I went with [personal profile] greenygal, [profile] ipleasance and A to see Muppet Treasure Island and The Manchurian Candidate (1962) today.

Muppets Treasure Island was a delight -- from Billy Conolly as Billy Bones, through Kermit as Capt. Smollet and Miss Piggy as Benjamina Gunn, to Tim Curry's star turn as Long John Silver. Also, just imagine how difficult it must be to do the fight choreography for a sword-fight with Muppets! Also, Gonzo's occasionally Star Trek jokes! The opening song! The Hans Zimmer score!

The Manchurian Candidate was also quite enjoyable, and I need to see more of Angela Lansbury playing villains -- this and The Court Jester are the only two times I can recall seeing her really get to be evil, and she's so good at it. Also, all of us were suspicious of Janet Leigh's character Eugenie Rose Chaney, mainly because her sudden attachment to Frank Sinatra's Maj. Bennett Marco came out of nowhere and was inexplicably fast and dedicated -- we suspected she was another agent, actually, though apparently not.

Laurence Harvey's Raymond Shaw was very pretty, very charismatic, and quite often a jerk. Also, his accent slipped noticeably during some scenes, which threw me off. Otoh, I definitely sympathized with the character and found Harvey's performance excellent.

The most conspicuous problems I had with the film is the use of non-Asian actors to play Asian characters -- Henry Silva was very obviously not Korean, for example -- and the black & white film stock flattening out the black characters, which is a known problem in a lot of movie history.

I'm really glad the movies were shown in that order, because I don't think it would have worked nearly as well to see The Manuchurain Candidate first.
greenygal: (Default)

From: [personal profile] greenygal


I skimmed bits of the book, out of curiosity.

1) The first conversation between Rose and Marco is taken straight from the book, non sequiturs about Delaware and all, except Marco has a lengthy poetic bit about a particular tribe of Arabs and how she makes him think of an amazing historical beauty they had. It's genuinely beautiful and is admittedly the sort of thing that often makes fictional people fall in love.

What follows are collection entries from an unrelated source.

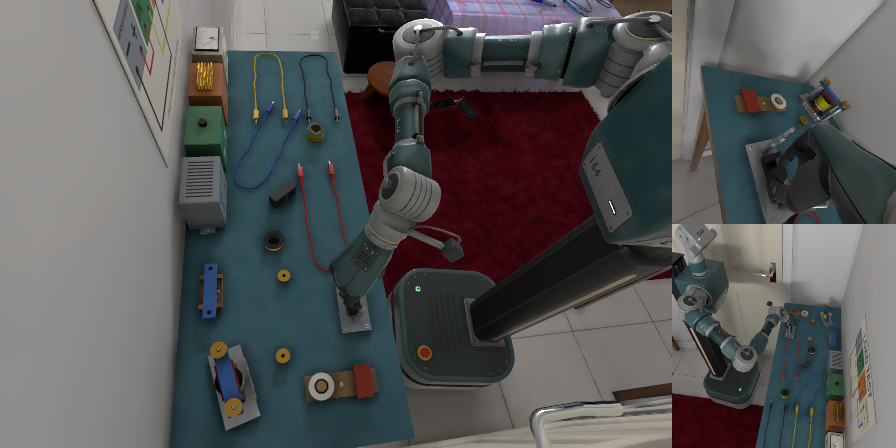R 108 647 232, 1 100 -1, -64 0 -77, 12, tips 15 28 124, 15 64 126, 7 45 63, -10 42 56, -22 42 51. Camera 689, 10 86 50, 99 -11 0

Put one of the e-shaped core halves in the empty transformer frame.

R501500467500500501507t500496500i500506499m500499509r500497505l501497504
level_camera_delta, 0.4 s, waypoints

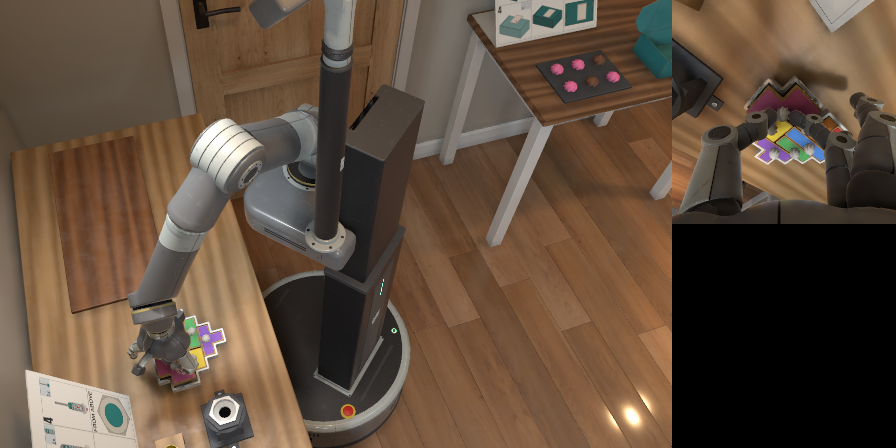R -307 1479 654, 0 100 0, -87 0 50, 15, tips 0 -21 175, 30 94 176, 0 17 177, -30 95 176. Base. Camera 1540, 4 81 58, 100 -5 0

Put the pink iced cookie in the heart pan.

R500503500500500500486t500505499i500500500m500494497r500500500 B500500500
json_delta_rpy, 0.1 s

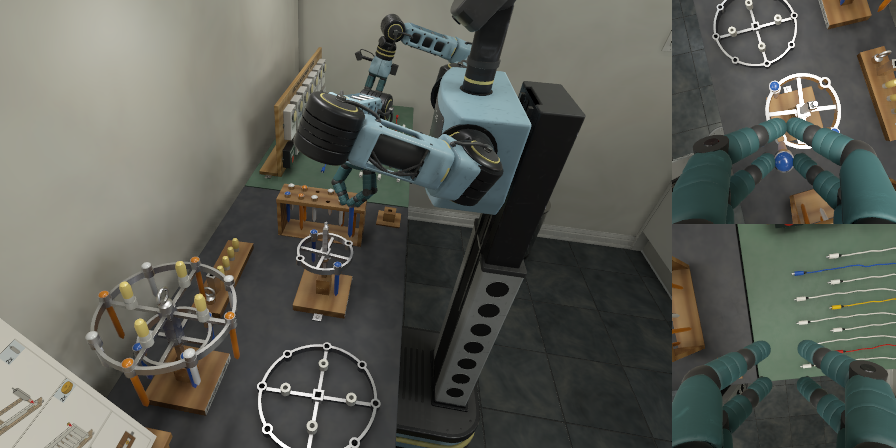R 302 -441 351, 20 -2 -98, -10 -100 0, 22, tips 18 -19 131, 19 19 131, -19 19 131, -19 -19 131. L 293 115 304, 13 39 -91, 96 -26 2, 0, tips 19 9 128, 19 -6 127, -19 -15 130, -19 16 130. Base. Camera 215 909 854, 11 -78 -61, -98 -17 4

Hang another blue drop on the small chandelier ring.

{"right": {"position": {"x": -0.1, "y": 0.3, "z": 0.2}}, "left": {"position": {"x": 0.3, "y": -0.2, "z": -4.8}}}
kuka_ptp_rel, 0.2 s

Also, in the book Rose definitely has a fiance that she dumps after that conversation.

2) Marco is less criminally careless in the book; the first time he loses Raymond he was supposed to be under surveillance and they lost him at the critical moment, and the second time Chunjin hits Marco with a car and grabs Raymond. That bit I wish they'd kept.

3) But it's less important in the book anyway, because in the book Marco programs Raymond to kill the Iselins, and probably also to kill himself. (Marco's last line is "No electric chair for a Medal of Honor winner.") That I'm glad was changed; at least in the movie Raymond is allowed some measure of revenge for what was done to him, instead of being a tool straight to the end. But it's a bleak, bleak story either way.